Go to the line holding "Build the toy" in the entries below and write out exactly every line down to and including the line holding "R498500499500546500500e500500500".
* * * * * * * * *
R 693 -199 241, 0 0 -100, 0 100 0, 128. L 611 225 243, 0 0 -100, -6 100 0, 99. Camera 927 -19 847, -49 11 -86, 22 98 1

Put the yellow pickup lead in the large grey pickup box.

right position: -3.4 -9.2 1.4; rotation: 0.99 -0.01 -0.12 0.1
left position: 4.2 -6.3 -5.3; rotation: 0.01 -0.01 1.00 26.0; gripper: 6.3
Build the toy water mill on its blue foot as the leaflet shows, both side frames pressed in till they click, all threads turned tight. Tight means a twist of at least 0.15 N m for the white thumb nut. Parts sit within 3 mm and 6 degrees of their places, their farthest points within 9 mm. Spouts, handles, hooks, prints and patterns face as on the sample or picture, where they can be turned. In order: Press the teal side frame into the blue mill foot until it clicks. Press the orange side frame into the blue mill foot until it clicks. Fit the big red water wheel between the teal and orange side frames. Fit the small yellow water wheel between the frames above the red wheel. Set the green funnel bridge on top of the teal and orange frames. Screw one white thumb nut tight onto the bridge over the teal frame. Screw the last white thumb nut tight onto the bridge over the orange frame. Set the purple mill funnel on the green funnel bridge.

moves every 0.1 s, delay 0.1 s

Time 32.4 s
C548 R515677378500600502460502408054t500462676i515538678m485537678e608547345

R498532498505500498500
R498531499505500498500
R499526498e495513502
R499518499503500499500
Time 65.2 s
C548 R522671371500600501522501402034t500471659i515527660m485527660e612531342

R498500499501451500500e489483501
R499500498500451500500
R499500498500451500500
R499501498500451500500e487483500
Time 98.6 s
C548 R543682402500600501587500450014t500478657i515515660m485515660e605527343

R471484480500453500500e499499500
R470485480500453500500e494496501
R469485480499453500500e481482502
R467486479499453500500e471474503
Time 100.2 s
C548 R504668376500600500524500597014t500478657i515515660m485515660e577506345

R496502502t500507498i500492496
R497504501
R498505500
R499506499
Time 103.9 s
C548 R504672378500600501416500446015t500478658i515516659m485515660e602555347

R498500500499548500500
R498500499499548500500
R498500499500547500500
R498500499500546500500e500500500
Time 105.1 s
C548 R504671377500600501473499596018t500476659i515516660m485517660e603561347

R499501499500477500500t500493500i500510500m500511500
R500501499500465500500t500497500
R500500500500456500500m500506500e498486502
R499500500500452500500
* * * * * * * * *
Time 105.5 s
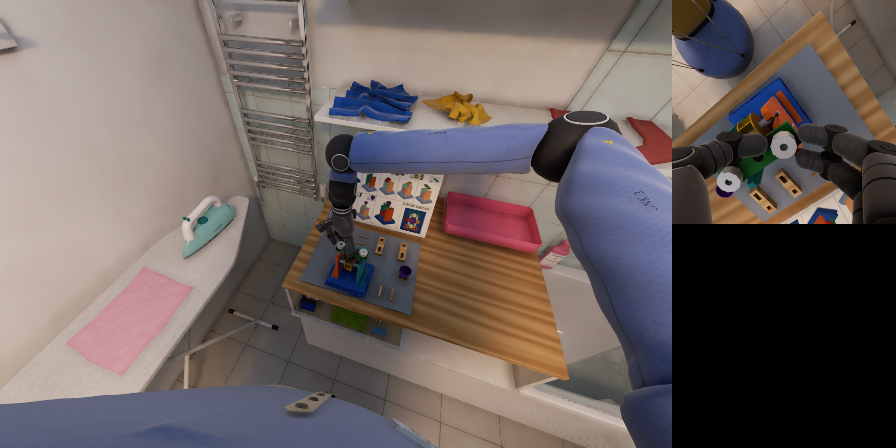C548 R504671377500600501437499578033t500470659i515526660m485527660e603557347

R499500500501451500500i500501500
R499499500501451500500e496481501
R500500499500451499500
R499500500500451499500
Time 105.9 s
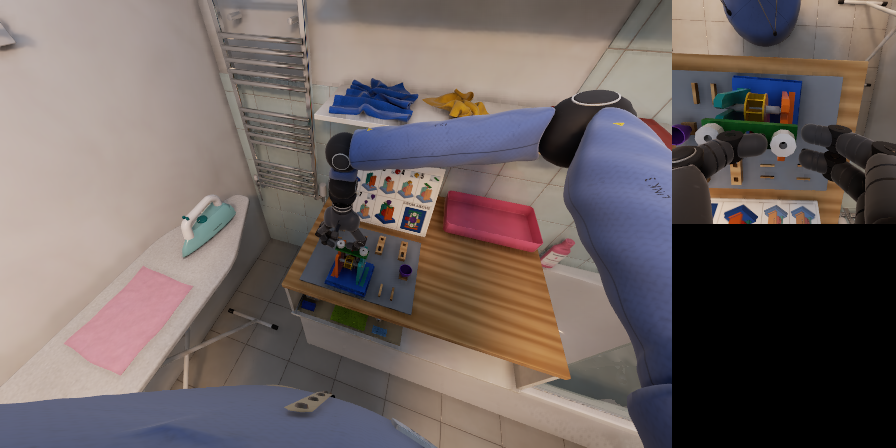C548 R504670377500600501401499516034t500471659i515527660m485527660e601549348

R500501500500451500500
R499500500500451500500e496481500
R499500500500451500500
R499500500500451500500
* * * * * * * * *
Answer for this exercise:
Build the toy water mill on its blue foot as the leaflet shows, both side frames pressed in till they click, all threads turned tight. Tight means a twist of at least 0.15 N m for the white thumb nut. Parts sit within 3 mm and 6 degrees of their places, their farthest points within 9 mm. Spouts, handles, hooks, prints and patterns face as on the sample or picture, where they can be turned. In order: Press the teal side frame into the blue mill foot until it clicks. Press the orange side frame into the blue mill foot until it clicks. Fit the big red water wheel between the teal and orange side frames. Fit the small yellow water wheel between the frames above the red wheel. Set the green funnel bridge on top of the teal and orange frames. Screw one white thumb nut tight onto the bridge over the teal frame. Screw the last white thumb nut tight onto the bridge over the orange frame. Set the purple mill funnel on the green funnel bridge.

moves every 0.1 s, delay 0.1 s

Time 32.4 s
C548 R515677378500600502460502408054t500462676i515538678m485537678e608547345

R498532498505500498500
R498531499505500498500
R499526498e495513502
R499518499503500499500
Time 65.2 s
C548 R522671371500600501522501402034t500471659i515527660m485527660e612531342

R498500499501451500500e489483501
R499500498500451500500
R499500498500451500500
R499501498500451500500e487483500
Time 98.6 s
C548 R543682402500600501587500450014t500478657i515515660m485515660e605527343

R471484480500453500500e499499500
R470485480500453500500e494496501
R469485480499453500500e481482502
R467486479499453500500e471474503
Time 100.2 s
C548 R504668376500600500524500597014t500478657i515515660m485515660e577506345

R496502502t500507498i500492496
R497504501
R498505500
R499506499
Time 103.9 s
C548 R504672378500600501416500446015t500478658i515516659m485515660e602555347

R498500500499548500500
R498500499499548500500
R498500499500547500500
R498500499500546500500e500500500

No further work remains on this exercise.